For unbiased predictions using the 2- and 4-h LSS, acetyl-INH concentration data were needed. If using this LSS without acetyl-INH PK data input, the performance of predicting the AUC24 will be lower. However, if acetyl-INH data are not available, it can be compensated for by adding a 6-h sampling time. Removing the mixture component and re-estimating the model parameters shows that not accounting for the polymorphic clearance of INH does not have a major impact on performance of the exposure prediction. After removing the mixture component, the variability caused by the polymorphic NAT2 clearance is described by an IIV more than two times the size before removing the mixture component. This increase in variability probably compensates for the lack of mixture model and prevents a significant drop in performance of the LSS.

While we present a sampling strategy using 2- and 4-h sampling times, deviation from these sampling times does not mean exposure prediction is not trustworthy anymore. The presented strategy should be seen as a flexible sampling strategy. Using sampling times that deviate from the LSS is one of the benefits of using a model-based approach. However, we did not evaluate the impact of deviating from the proposed sampling times as such sampling time deviations were not sufficiently present in the data because of the regulated nature of the included studies. It would have been possible to simulate deviating sampling times as input for the sampling strategies, but this was beyond the purpose of this study.

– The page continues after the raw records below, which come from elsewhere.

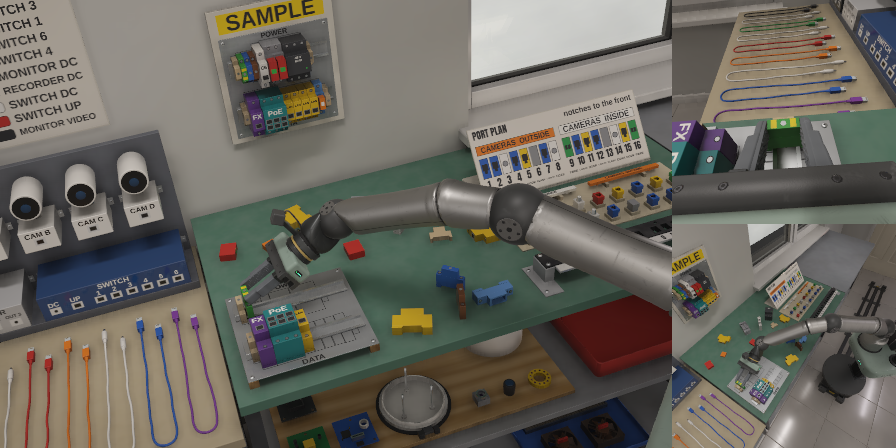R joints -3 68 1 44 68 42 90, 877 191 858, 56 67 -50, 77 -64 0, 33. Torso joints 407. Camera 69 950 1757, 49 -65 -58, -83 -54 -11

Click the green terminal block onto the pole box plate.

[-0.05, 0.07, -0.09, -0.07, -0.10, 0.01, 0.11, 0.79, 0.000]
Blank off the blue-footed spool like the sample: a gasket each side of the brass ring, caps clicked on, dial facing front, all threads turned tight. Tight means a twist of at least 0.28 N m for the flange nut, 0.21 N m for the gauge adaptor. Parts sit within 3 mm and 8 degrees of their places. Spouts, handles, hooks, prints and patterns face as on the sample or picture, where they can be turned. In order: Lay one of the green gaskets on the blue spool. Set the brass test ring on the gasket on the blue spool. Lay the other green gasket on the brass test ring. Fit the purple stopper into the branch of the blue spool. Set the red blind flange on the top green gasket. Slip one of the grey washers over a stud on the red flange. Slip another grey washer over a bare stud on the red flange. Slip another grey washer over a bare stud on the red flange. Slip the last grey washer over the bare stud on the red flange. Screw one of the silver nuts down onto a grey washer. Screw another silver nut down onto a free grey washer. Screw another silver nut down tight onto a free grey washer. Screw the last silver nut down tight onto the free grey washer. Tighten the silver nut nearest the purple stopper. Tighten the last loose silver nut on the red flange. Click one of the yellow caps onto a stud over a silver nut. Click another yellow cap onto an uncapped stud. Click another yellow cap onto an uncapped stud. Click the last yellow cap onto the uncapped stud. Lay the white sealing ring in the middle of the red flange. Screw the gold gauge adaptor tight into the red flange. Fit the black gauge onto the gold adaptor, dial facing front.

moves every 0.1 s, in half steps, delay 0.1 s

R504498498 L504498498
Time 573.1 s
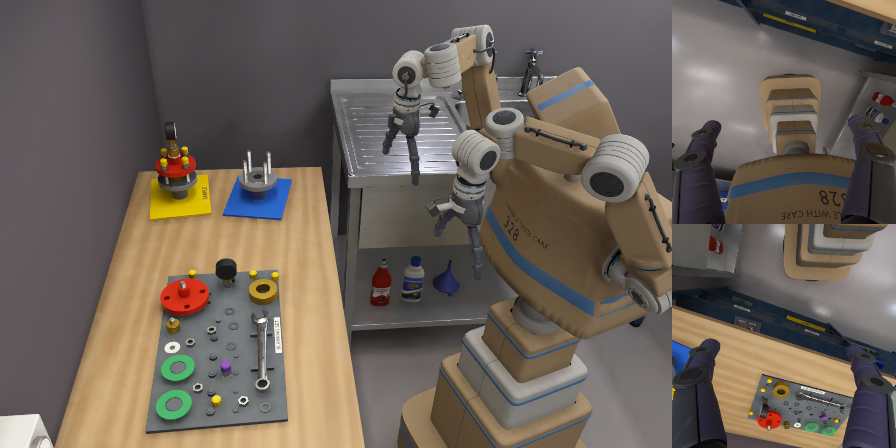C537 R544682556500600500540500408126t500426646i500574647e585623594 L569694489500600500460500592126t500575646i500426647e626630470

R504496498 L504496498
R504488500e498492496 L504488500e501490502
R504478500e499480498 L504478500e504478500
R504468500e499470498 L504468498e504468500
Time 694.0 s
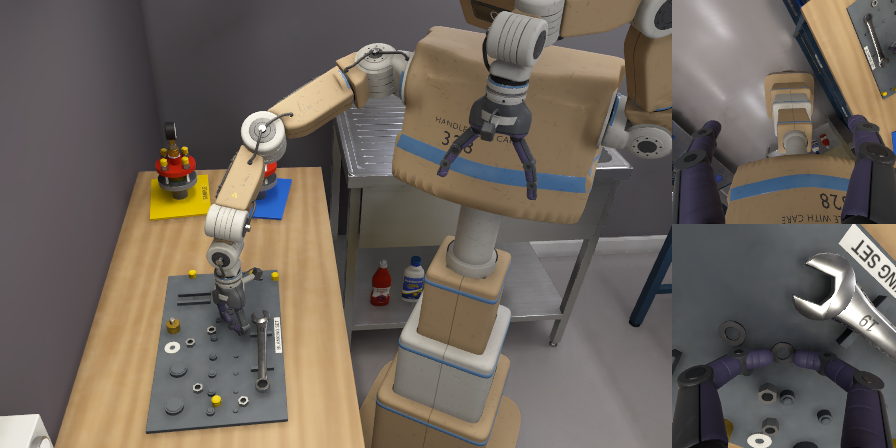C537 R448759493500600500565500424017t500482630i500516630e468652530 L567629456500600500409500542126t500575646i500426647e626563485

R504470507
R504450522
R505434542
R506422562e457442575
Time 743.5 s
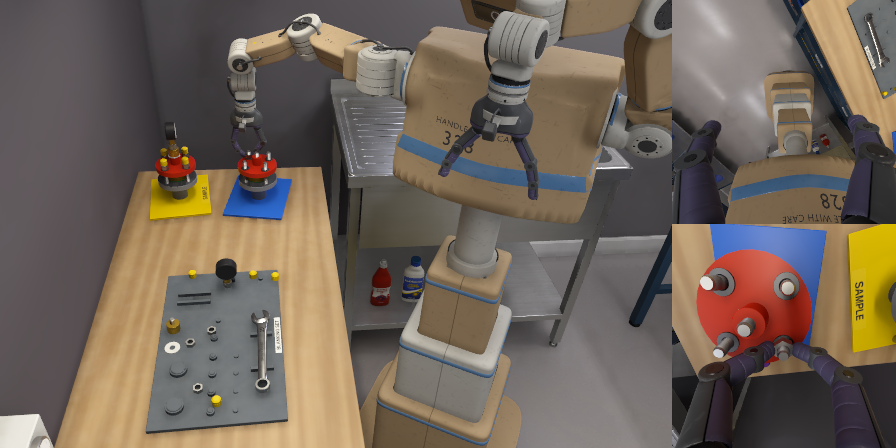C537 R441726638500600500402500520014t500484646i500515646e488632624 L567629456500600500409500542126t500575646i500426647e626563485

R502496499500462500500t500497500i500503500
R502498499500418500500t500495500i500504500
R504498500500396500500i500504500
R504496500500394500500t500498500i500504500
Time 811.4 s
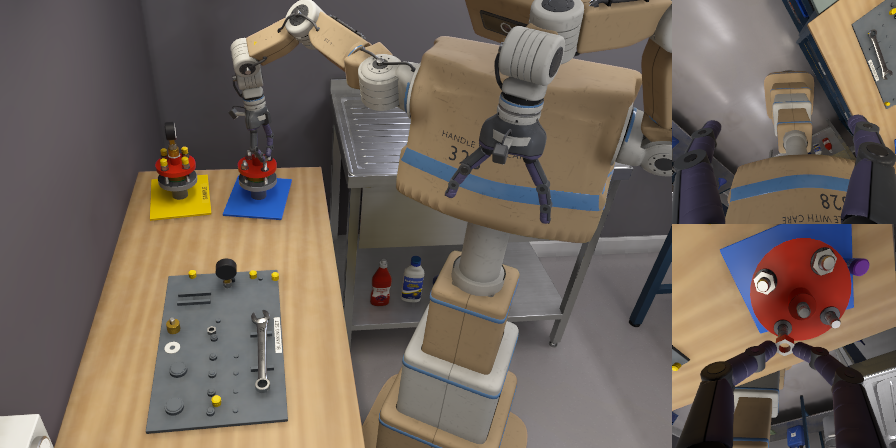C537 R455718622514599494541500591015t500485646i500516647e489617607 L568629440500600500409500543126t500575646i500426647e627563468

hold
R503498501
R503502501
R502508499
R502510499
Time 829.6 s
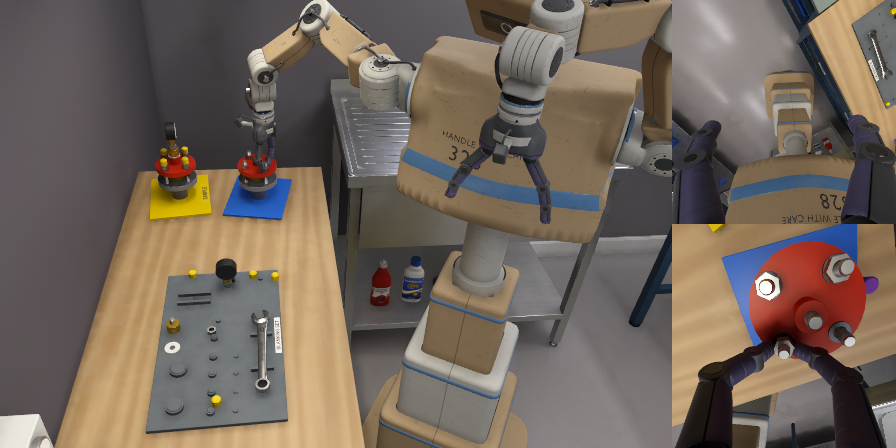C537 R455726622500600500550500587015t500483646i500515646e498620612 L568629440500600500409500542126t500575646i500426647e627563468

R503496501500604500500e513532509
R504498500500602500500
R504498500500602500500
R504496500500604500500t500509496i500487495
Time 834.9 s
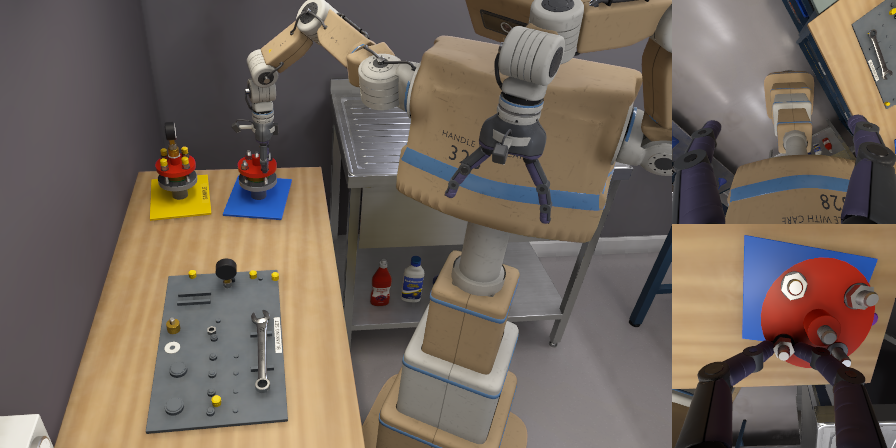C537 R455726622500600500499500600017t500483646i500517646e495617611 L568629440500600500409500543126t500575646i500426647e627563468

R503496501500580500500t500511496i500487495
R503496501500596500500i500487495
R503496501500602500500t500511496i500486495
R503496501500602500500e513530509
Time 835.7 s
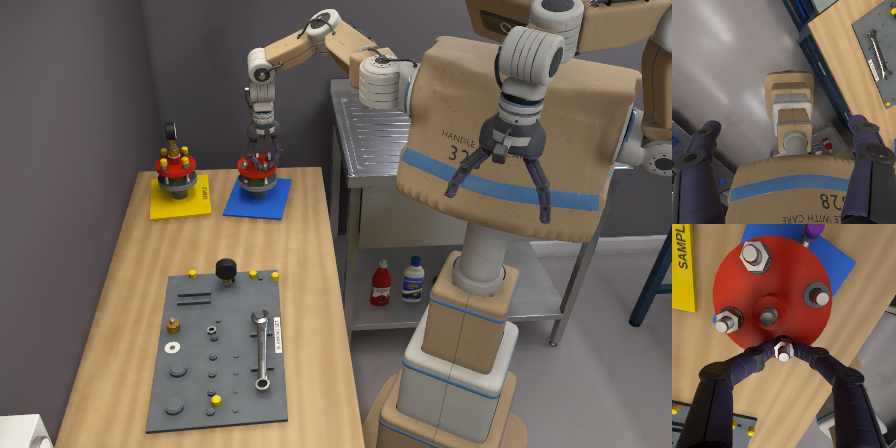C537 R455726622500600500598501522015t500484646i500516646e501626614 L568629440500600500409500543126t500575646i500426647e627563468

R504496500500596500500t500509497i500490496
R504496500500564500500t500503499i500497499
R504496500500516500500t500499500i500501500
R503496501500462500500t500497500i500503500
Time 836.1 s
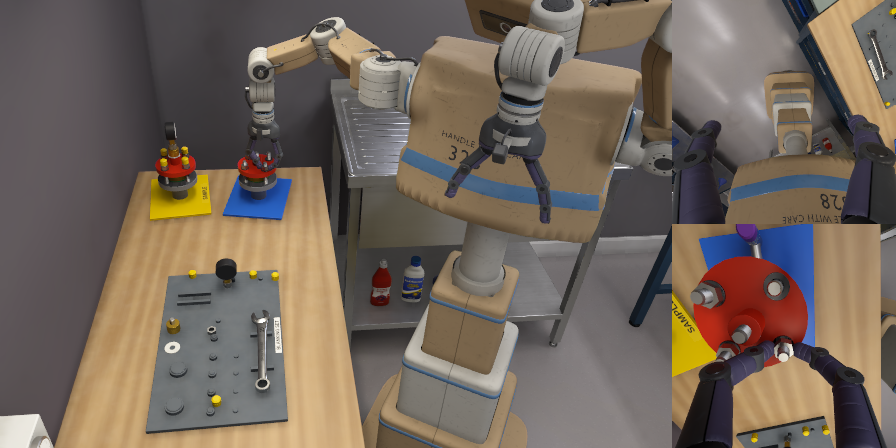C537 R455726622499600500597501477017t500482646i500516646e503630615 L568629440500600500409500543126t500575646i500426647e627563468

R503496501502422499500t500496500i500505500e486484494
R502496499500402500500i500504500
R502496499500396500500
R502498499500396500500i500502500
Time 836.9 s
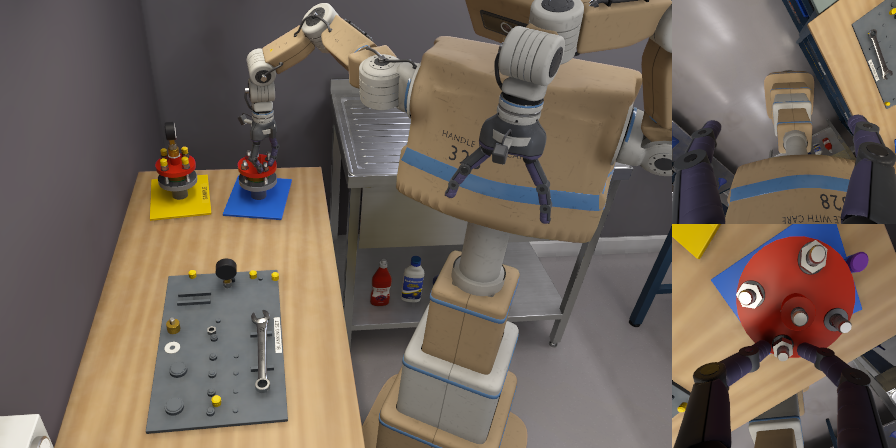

We tested if the LSS was fit for purpose by assessing the performance of predicting the exposure of a future sampling occasion. We showed that the strategy is able to explain most of the variability in the pharmacokinetics by comparing its performance to that without sampling. The explained variability is determined by IIV as inter-occasion variability was not included in the model. By incorporating inter-occasion variability in the model, the performance of predicting a future occasion could be further improved [48]. Prospective evaluation of this method is needed to show how well it will perform in a real TDM setting.

The model-based TDM approach has advantages, but is also a complex methodology in terms of software usage and underlying theory [49]. For this reason, implementation of a model-based TDM approach in clinical practice should be combined with a user-friendly interface to improve the ease of use. Furthermore, the translation from the model-based results to clinical advice is crucial for successful implementation.

5 Conclusions

We developed a model-based LSS using INH and acetyl-INH data from sampling at 2 and 4 h after dosing to be used for individualized dosing in TDM practice. Alternatively, a 2-, 4-, and 6-h LSS can be used if only collecting PK data on INH and not on acetyl-INH. Prospective evaluation of this strategy will show how it performs in a clinical TDM setting.